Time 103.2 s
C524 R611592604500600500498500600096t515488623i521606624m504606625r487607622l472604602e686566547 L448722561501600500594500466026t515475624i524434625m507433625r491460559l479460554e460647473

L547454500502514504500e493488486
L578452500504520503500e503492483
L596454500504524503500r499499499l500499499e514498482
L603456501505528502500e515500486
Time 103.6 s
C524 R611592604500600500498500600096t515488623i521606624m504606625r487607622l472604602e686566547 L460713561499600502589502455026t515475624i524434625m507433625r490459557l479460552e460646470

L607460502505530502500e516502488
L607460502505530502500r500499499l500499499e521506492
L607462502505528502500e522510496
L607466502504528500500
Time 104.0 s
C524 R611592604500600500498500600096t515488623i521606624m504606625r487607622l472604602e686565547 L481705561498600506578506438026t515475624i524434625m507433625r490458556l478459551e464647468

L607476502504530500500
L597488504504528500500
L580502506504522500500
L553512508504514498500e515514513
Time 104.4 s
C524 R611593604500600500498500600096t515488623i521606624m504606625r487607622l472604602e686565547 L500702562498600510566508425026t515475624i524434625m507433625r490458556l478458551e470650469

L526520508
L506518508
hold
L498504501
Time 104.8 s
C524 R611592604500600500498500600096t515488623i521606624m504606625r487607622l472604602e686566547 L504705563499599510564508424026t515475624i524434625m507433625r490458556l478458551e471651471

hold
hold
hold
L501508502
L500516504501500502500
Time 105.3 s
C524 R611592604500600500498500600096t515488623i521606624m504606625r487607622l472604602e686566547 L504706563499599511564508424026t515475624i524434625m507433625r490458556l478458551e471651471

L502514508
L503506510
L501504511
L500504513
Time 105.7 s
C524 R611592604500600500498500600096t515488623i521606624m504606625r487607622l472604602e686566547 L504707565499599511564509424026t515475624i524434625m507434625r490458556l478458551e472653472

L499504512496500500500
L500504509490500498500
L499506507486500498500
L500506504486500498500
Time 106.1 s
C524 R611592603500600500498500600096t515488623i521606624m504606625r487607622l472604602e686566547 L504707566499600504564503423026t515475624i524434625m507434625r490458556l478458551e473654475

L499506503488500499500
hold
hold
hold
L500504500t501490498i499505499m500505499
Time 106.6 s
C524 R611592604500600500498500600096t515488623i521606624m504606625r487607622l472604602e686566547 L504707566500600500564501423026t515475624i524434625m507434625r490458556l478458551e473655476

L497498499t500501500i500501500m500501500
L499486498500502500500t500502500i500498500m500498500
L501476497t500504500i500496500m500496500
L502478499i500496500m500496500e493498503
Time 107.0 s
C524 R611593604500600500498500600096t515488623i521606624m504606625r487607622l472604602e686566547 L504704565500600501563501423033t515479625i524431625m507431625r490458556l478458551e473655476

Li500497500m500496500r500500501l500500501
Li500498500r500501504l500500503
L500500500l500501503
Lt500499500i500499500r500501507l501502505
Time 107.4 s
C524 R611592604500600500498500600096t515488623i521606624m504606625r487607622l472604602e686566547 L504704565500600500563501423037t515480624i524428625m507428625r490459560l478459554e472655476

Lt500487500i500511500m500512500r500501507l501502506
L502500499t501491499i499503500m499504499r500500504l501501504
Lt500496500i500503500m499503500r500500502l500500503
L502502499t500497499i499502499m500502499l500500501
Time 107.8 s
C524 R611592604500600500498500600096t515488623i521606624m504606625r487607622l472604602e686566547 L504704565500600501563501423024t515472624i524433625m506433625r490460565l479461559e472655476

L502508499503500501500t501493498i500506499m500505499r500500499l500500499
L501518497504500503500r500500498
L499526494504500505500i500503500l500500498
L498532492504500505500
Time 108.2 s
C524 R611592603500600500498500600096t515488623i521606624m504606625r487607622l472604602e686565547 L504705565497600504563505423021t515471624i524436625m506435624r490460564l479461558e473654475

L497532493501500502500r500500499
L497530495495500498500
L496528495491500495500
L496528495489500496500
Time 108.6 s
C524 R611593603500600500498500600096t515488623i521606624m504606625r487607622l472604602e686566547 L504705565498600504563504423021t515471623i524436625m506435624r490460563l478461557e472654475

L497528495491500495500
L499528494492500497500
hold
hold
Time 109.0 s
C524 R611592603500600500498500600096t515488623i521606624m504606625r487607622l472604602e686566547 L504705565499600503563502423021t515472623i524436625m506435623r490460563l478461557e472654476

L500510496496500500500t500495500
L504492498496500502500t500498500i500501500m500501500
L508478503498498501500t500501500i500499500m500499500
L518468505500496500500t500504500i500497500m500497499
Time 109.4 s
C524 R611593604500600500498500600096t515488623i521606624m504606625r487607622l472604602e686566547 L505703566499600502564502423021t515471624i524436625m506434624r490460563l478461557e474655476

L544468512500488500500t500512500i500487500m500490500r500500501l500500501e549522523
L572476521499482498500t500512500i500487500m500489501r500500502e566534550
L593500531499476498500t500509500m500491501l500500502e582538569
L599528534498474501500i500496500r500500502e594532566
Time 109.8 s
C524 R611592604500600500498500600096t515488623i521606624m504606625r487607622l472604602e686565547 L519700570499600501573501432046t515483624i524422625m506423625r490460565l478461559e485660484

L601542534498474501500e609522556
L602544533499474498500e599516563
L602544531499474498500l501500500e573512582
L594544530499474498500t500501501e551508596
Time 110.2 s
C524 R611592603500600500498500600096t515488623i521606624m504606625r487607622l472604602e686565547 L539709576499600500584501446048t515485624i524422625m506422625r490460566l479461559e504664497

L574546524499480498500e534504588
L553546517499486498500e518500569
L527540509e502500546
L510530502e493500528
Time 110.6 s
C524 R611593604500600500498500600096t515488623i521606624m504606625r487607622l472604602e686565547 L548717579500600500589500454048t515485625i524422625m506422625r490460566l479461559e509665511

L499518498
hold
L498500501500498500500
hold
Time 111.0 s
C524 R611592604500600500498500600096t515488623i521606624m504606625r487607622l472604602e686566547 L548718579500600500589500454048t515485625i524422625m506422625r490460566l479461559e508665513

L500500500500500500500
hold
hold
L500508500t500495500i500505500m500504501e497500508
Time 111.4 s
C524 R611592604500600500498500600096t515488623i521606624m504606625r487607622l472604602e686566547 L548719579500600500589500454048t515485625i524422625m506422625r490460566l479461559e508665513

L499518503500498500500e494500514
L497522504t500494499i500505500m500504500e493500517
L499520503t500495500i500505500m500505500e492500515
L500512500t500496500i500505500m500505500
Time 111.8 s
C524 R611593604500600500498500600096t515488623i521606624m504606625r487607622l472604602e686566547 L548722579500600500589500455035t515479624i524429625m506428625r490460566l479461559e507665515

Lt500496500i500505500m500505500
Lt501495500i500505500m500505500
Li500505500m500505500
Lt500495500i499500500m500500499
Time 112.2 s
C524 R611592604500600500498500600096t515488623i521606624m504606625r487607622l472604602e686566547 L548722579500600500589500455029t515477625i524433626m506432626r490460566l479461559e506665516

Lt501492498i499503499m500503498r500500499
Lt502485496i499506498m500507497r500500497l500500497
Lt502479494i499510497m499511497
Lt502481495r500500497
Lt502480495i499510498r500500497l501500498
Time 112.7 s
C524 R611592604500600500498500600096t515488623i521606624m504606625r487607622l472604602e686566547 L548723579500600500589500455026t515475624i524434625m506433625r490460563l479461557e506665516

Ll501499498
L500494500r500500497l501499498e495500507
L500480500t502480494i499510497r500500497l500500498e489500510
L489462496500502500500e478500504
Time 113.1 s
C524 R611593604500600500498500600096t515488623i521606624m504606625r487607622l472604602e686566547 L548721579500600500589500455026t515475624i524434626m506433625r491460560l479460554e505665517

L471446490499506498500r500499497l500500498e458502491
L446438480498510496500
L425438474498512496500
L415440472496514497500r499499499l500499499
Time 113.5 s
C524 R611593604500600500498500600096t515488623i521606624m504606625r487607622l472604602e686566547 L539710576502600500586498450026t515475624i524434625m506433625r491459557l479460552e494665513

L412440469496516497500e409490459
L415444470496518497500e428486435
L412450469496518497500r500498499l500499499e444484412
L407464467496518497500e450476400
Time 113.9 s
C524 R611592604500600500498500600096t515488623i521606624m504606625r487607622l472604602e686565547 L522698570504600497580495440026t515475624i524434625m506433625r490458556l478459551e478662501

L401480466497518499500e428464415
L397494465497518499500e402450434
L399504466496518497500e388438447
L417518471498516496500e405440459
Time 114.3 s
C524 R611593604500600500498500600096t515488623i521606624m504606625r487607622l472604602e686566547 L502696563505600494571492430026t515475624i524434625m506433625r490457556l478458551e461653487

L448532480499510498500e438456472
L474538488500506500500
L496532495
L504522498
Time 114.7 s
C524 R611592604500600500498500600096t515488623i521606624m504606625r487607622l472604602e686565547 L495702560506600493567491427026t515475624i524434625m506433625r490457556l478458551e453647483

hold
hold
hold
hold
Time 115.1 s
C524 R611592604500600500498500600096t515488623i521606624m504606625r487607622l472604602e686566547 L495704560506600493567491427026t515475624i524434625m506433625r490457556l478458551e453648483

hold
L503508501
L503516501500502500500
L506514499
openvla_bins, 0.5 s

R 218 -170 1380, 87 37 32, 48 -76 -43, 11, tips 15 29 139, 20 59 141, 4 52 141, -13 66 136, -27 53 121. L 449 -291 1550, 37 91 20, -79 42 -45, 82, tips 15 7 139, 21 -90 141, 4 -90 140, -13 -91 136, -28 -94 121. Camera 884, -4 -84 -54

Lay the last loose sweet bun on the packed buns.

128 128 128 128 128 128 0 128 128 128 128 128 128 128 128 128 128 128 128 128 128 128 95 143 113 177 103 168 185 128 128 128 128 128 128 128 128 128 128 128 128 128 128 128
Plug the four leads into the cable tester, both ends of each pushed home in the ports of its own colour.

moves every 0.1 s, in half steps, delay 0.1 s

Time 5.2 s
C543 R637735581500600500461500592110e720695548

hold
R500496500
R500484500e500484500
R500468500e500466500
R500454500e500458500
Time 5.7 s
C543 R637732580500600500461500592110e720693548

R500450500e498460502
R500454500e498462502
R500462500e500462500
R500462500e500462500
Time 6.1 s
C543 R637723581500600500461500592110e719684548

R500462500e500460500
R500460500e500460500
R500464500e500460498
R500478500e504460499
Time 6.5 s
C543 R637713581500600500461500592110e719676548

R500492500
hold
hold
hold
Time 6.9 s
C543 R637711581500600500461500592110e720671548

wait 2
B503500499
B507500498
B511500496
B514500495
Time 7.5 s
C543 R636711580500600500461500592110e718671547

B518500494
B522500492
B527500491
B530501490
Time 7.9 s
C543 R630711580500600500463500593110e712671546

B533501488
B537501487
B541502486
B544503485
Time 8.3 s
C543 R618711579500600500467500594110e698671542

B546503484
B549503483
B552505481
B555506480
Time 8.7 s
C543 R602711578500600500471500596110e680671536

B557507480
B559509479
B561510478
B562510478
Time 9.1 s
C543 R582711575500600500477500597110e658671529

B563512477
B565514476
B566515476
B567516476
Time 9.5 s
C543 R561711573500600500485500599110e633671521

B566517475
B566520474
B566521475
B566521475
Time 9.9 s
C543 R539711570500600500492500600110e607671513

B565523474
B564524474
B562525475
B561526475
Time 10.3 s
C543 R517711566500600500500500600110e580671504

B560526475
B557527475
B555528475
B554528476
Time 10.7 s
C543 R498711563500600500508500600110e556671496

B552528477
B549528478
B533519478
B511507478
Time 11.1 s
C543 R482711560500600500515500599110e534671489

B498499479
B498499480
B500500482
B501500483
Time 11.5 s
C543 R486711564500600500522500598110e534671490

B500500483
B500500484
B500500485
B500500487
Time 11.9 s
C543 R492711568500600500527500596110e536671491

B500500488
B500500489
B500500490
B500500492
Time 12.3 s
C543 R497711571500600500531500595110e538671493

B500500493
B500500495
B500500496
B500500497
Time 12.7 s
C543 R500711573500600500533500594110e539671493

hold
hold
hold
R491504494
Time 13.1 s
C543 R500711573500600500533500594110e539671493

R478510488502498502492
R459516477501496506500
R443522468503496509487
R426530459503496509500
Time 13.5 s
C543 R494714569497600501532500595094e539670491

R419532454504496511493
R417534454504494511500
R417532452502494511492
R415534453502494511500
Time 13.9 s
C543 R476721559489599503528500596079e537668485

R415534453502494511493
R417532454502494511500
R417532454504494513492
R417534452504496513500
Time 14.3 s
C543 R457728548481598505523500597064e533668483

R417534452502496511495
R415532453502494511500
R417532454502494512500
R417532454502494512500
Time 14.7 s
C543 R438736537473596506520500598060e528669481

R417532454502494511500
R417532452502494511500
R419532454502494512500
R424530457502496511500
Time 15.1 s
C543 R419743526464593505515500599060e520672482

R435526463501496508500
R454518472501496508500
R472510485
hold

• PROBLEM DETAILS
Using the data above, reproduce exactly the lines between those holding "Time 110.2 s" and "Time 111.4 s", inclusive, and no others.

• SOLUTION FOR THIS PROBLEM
Time 110.2 s
C524 R611592603500600500498500600096t515488623i521606624m504606625r487607622l472604602e686565547 L539709576499600500584501446048t515485624i524422625m506422625r490460566l479461559e504664497

L574546524499480498500e534504588
L553546517499486498500e518500569
L527540509e502500546
L510530502e493500528
Time 110.6 s
C524 R611593604500600500498500600096t515488623i521606624m504606625r487607622l472604602e686565547 L548717579500600500589500454048t515485625i524422625m506422625r490460566l479461559e509665511

L499518498
hold
L498500501500498500500
hold
Time 111.0 s
C524 R611592604500600500498500600096t515488623i521606624m504606625r487607622l472604602e686566547 L548718579500600500589500454048t515485625i524422625m506422625r490460566l479461559e508665513

L500500500500500500500
hold
hold
L500508500t500495500i500505500m500504501e497500508
Time 111.4 s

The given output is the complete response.